Internet of Things or IoT is the new buzz word of recent times. But then, we have been doing this for a long time – just that the concept is called IoT now. Hitachi, one of the top global manufacturing companies has been building machines and putting in sensors for several years and facilitating IoT, Simulative Analytics, Performance Optimization and Predictive Maintenance. Which is one of the reasons our manufacturing quality and consequent brand recognition is of the highest order.
So, what’s new? The processing power and capability to do this for our customers.
Hitachi operates across multiple industry verticals globally and we pretty much make everything – trains, planes, automobiles, medical equipment and things like MRI scanners, nuclear power plants and power gen – it really is everything. And we have a culture of continually innovating and improving what we do, so our customers get the very best. And we know machine data best simply because we make the machines that generate all that data. We know the nature, lineage and impact of that data on various aspects on our customers’ business and on the planet. Case studies on some of our major initiatives are available here. You can also read about our IoT focussed group and Lumada here.

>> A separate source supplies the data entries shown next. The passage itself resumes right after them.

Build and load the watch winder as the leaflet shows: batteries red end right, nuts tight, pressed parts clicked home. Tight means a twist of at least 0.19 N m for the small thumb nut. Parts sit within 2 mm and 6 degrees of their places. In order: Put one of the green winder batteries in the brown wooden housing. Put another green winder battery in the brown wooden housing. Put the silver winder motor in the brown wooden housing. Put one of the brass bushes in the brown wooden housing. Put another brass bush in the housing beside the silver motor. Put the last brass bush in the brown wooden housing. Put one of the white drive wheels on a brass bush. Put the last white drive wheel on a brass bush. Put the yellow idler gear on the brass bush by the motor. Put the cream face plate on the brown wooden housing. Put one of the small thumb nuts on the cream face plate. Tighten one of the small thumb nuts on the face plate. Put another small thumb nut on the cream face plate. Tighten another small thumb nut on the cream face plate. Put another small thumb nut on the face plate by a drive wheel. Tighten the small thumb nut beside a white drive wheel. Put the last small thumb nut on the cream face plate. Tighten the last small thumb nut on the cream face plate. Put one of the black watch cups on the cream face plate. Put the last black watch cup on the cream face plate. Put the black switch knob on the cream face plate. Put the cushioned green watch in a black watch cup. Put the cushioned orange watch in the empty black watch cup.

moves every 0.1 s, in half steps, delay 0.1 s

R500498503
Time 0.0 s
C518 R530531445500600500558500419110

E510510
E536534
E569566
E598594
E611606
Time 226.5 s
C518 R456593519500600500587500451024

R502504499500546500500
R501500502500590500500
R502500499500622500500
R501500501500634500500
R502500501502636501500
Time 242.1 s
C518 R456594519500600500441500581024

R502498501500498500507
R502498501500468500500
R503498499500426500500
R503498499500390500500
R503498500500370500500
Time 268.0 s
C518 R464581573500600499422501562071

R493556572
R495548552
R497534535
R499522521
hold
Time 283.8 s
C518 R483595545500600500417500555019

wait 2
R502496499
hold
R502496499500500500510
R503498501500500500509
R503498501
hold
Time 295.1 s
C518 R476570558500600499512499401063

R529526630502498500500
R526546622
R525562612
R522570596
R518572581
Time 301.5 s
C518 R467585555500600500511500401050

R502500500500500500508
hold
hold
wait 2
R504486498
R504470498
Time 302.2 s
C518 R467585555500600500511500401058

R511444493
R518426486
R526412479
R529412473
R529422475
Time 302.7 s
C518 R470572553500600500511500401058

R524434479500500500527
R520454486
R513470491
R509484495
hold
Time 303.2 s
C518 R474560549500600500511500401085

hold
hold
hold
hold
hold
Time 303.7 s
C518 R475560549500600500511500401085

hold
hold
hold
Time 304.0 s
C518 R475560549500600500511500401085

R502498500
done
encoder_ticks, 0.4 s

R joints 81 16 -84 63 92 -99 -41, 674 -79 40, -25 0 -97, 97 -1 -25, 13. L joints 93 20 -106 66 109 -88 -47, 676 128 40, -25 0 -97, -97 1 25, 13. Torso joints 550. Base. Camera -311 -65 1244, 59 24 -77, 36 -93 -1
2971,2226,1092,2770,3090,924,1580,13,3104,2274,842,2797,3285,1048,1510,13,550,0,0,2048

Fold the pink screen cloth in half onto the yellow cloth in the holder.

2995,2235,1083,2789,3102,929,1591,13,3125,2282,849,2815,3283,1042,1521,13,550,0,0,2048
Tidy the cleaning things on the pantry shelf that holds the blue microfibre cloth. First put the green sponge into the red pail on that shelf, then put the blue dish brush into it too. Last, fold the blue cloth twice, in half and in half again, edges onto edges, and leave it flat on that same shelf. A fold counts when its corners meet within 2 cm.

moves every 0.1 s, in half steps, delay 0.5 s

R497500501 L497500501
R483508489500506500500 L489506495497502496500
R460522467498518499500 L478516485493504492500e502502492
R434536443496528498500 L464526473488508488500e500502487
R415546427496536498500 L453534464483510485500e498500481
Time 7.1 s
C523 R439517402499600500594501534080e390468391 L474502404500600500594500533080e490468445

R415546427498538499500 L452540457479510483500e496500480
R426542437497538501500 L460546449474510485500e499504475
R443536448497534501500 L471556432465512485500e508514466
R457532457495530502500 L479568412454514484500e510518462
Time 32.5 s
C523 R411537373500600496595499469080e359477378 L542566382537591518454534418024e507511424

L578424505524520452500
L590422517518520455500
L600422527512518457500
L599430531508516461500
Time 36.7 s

To be able to bring all these strengths for every one of our customers, we have built a layered architecture, starting bottom up from the machines:
- Devices or “Things in IoT”
- Real, big, oily, greasy machines
- As well as state of the art sophisticated and delicate equipment
- Various tools, machine parts and automotive and transportation systems
- Sensors, Actuators and Gateways - includes sensing, actuation and automation of physical environment changes, chemical compositions and biotech
- Hitachi UCP Industry Solutions Framework
- Data acquisition, scaling and filtering - leveraging Hitachi Streaming Data Platform (HSDP)
- Data quality and ETL - utilizing Pentaho Data Integration (PDI)
- Modeling, Anomaly Detection and Dynamic Prediction - with Weka, including plug-in functionality for custom R and Python scripts
- Decision Making and Actionization - powered by Hitachi Automation Director (HAD)
- Built as a composable horizontal framework to cater on-demand to multiple industry verticals
So, how does it work? The framework ingests data from, say a multitude of sensors on your shop floor and consistently monitors patterns in comparison with manufacturer specified control limits as well as historical trends. Based on this, anomalies are detected and change in machine behavior leading to future failures can be predicted and repaired ahead of time. A critical machine becoming unusable can be a threat to business continuity and predictive and prognostic maintenance enables problems to be fixed before they happen.
Beyond predictive maintenance, continual efficiency improvement is also achieved by the system using tuning, regulation and workload standardization.
The framework has been built with multiple patented blocks but yet designed to work in a simplistic way by:
- Sampling data in the right way since the correct influencers need to be found and utilized for deriving true usefulness of data
- Modeling sampled data with predictive algorithms, both built-in as well as customizable and pluggable; includes hybrid Monte-Carlo Simulations, Genetic Algorithms, Neural Networks and overall Machine Learning and Artificial Intelligence capabilities
- Decision making based on such algorithms as well as driven by a rules engine
- Actionization of the decisions with both automation as well as manual capabilities, depending on need
Also with cloud and fog capabilities - for example, consider a car with driving assistance requirements. If the front sensors detect an obstacle, you cannot really wait for a decision to be made in the cloud and a signal to be sent back to the car to apply the brakes. Such capabilities absolutely need to be on board.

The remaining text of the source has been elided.